The 0.035 in hydrophilic guidewire and 0.018 in guidewire from the micropuncture set failed to pass antegradely from left subclavian and axillary venous access. Contrast injection through the 7 French SafeSheath confirmed that the puncture site was within the true lumen. The site of innominate stenosis was finally identified retrogradely from the femoral venous approach with a coronary guiding catheter. Although an extravascular was necessary, retrograde guidance not only allowed us to delineate the left innominate venous anatomy, it also allowed strong support for venoplasty. By placing the coronary guiding catheter just proximal to the stenotic site and placing the Grandslam guidewire down the left brachial vein, a very strong backup support was gained to pass the peripheral balloon through the stenotic site.
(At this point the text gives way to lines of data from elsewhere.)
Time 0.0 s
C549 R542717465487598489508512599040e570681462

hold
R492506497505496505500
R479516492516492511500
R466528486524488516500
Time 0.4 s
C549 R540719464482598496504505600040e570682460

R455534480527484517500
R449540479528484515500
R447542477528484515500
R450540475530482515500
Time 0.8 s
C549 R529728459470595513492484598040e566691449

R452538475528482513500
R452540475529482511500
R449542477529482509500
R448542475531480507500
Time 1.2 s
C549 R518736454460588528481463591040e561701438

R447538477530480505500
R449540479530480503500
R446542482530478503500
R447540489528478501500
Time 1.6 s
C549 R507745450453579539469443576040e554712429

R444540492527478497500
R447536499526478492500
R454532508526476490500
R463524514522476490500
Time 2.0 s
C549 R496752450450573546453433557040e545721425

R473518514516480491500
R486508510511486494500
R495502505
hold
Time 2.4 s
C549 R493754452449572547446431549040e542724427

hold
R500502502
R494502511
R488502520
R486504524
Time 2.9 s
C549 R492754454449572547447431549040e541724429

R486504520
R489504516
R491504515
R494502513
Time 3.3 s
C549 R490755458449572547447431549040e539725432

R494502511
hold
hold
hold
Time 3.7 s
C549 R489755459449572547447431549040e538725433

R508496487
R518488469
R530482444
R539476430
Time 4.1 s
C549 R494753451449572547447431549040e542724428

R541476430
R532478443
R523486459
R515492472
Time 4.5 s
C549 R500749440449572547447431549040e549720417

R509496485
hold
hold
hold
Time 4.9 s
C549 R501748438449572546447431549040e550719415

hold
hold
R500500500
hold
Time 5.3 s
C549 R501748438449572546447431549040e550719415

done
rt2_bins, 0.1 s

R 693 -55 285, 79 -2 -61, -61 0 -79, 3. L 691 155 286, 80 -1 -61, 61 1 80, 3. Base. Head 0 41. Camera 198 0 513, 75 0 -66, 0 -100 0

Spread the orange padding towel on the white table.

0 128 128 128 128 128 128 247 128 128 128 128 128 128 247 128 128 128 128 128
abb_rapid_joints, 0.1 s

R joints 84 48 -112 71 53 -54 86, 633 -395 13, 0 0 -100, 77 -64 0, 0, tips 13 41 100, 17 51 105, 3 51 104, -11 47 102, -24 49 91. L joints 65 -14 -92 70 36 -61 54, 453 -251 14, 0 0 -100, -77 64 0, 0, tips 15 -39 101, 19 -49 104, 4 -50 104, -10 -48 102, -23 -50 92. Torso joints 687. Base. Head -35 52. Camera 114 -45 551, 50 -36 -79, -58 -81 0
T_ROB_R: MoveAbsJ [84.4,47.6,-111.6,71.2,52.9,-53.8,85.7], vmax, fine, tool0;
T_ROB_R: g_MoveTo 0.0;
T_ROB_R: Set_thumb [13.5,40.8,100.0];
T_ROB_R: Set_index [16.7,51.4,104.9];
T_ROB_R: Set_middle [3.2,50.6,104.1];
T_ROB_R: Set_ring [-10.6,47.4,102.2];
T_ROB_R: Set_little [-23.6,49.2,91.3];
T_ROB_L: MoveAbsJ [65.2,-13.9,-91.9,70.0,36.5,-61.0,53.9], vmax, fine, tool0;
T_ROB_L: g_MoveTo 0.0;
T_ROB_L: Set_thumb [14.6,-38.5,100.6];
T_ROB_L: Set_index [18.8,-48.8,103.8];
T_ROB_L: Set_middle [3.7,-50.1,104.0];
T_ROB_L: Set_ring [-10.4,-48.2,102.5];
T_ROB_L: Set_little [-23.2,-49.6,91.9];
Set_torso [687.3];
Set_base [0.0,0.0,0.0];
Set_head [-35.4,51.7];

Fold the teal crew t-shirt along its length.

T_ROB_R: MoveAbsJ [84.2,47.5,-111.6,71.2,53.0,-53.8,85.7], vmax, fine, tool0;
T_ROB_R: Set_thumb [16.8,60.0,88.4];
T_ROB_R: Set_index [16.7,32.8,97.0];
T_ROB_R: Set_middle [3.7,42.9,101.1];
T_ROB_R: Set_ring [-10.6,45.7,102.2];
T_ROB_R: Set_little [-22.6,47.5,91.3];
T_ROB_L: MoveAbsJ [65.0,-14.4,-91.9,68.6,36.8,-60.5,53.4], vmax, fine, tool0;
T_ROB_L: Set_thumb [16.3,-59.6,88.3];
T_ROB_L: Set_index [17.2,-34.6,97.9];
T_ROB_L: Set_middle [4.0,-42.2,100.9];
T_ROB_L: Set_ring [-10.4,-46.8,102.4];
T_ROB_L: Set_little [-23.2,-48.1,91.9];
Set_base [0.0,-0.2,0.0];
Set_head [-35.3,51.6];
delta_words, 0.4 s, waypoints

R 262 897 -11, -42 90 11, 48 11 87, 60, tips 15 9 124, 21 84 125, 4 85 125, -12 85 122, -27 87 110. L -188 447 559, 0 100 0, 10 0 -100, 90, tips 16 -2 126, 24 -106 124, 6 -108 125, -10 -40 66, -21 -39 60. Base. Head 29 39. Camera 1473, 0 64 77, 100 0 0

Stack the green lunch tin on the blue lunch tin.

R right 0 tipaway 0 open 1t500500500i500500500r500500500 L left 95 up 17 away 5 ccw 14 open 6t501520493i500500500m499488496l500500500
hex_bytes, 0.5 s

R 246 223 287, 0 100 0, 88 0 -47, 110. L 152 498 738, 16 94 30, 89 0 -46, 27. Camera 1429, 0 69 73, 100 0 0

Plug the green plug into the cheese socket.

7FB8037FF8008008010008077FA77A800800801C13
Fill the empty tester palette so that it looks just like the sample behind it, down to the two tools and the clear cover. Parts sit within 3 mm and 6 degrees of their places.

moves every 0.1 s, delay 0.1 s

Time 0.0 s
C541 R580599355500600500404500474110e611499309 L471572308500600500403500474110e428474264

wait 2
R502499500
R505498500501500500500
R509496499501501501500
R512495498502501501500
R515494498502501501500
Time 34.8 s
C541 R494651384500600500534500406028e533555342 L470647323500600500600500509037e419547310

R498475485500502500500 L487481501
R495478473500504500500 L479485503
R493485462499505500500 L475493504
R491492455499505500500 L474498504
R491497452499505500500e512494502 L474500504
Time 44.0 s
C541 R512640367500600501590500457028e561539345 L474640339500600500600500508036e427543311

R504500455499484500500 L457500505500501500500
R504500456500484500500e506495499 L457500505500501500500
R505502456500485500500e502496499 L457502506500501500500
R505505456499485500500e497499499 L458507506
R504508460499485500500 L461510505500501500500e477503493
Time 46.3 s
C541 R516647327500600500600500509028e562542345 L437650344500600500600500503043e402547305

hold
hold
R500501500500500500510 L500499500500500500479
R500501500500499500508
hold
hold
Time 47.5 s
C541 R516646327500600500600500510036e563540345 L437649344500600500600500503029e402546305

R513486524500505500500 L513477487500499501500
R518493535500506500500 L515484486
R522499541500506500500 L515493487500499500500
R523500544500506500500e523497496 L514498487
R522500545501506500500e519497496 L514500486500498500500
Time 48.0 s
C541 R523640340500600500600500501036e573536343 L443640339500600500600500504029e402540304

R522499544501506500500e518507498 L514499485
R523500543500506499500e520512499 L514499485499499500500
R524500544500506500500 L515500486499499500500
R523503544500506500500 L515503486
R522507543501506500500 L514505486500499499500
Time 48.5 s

Another approach to delineate the site of innominate venous stenosis antegradely from the left subclavian vein would be inserting a less traumatic 4 French coronary guiding catheter (eg, Tiger II or JR4) under the guidance of an 0.018 in guidewire from the micropuncture set. This approach would prevent another vascular access, but would only be advantageous if the site of stenosis is short and not severe. If venoplasty is required, an exchange of 0.23 inch guidewire after passing the 4 French guiding catheter through the stenotic site antegradely followed by exchange of 5 French or 6 French guiding catheter is needed.

Conclusion

Idiopathic left innominate vein stenosis or occlusion is rare. Using a coronary guiding catheter with guidewire from the retrograde approach from the right femoral vein allowed identification of the site of stenosis, facilitated venoplasty by providing strong backup support, and acted as an anatomic guide for the final puncture after venoplasty.

KEY TEACHING POINTS

• Idiopathic left innominate vein stenosis can occur during pacemaker implantation. • A traditional stepwise approach is necessary to bypass typical venous anatomy. • Angiogram from the femoral approach allows delineation of left innominate and subclavian venous anatomy. • The femoral approach allows strong support for venoplasty.